Samsung says Q1 profit likely $5.2 billion, beating expectations

Samsung says Q1 profit likely $5.2 billion, beating expectations

An advertisement for Samsung Electronics Co. Galaxy smartphones is displayed atop a building in the company’s mobile business factory in Gumi, South Korea, on Sunday, April 5, 2020.

SeongJoon Cho | Bloomberg | Getty Images

South Korean tech giant Samsung said Tuesday its operating profit for the three months that ended in March likely rose from a year ago and beat expectations slightly. 

Samsung said it expects 6.4 trillion Korean won ($5.23 billion) in first-quarter operating profit for 2020, up 2.7% from the 6.23 trillion won it posted for the same period a year earlier. Analysts predicted Samsung to estimate its operating profit for the quarter to be 6.2 trillion ($5.05 billion) won, according to Refinitiv SmartEstimate, Reuters reported. 

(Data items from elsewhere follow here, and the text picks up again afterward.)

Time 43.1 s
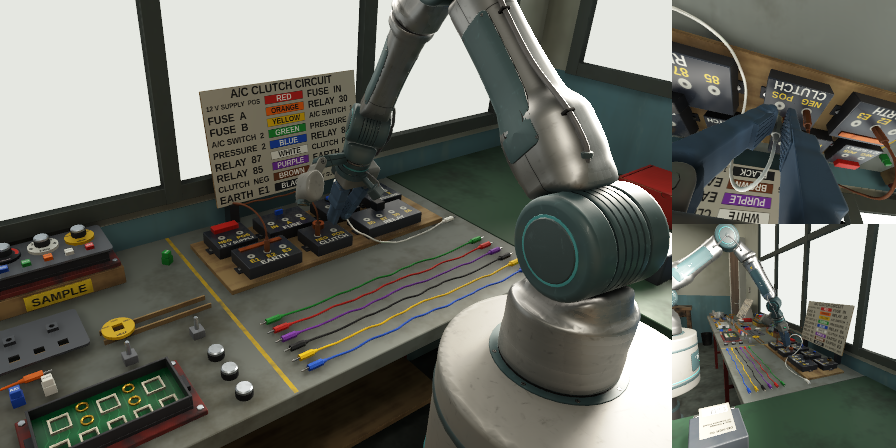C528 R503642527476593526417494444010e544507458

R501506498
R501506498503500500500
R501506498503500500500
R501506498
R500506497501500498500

The company said it expects first-quarter consolidated sales of 55 trillion won, up almost 5% from a year ago. 

Samsung shares rose about 1.33% in morning trade on Tuesday. It is one of the first major tech companies to report earnings estimates for the January-March quarter in the middle of the coronavirus pandemic.  

The virus outbreak has led to growing concerns over demand for smartphones and other consumer electronics. Temporary closure of some Samsung factories and retail stores around the world is likely going to have an impact on sales. The company did not break down the operating profit and consolidated sales numbers for each of its business units in Tuesday’s guidance.

But a relatively weak Korean won, cost-saving efforts and strong demand for memory chips are set to drive the company’s earnings, according to SK Kim, executive director and analyst at Daiwa Securities.

He explained on CNBC’s “Squawk Box” that the virus outbreak has pushed more people to work from home and make their purchases online. That is boosting demand for memory chips from data centers, which they support a variety of internet services.

“This will continue to drive memory price high in the second quarter, which will offset weakness on the mobile as well as the TV (business),” Kim said. 

Memory components used in smartphones and data centers make up Samsung’s main profit-making business. The environment had been less than favorable in recent quarters as price and demand for memory chips had been low for a prolonged period, due to inventory adjustments and a supply glut. 

But that outlook appears to be shifting. 

Despite the broad negative impact brought about by the coronavirus outbreak, South Korea’s semiconductor exports are expected to record positive year-on-year growth in April, according to CW Chung, head of research for Korea at Nomura. 

“We have not seen any order cuts from customers,” he said in a note dated April 1, adding that memory chip prices continued to increase in the first quarter of 2020 and are predicted to accelerate in the second quarter. 

Chung explained that though there is a growing possibility of a slowdown in demand for consumer electronics, including smartphones, the memory chip market is set to remain strong. Companies are pre-emptively procuring their inventory while the rising trends of working from home and online learning due to the ongoing pandemic are creating strong demand. 

He added that if the pandemic continues into the second half of 2020, then it could affect the demand-supply dynamics of the memory chip market, particularly the strong average selling price trend. “Considering the current supply and demand scenario, we see low possibility of a market double-dip yet, but if COVID-19 outbreak continues into 2H20, we see higher possibility of a market double-dip,” he said.

COVID-19 is the respiratory disease caused by the coronavirus that has infected more than 1.34 million people worldwide and killed over 74,400, according to data from Johns Hopkins University. 

Apart from memory chips, Samsung is one of the largest smartphone makers in the world, competing with the likes of Apple and Huawei. It also sells other consumer electronics products like home appliances and television sets. 

For its part, Apple in February said it does not expect to meet its second-quarter forecast for revenue, citing supply constraints for iPhones and lower Chinese demand due to the virus outbreak.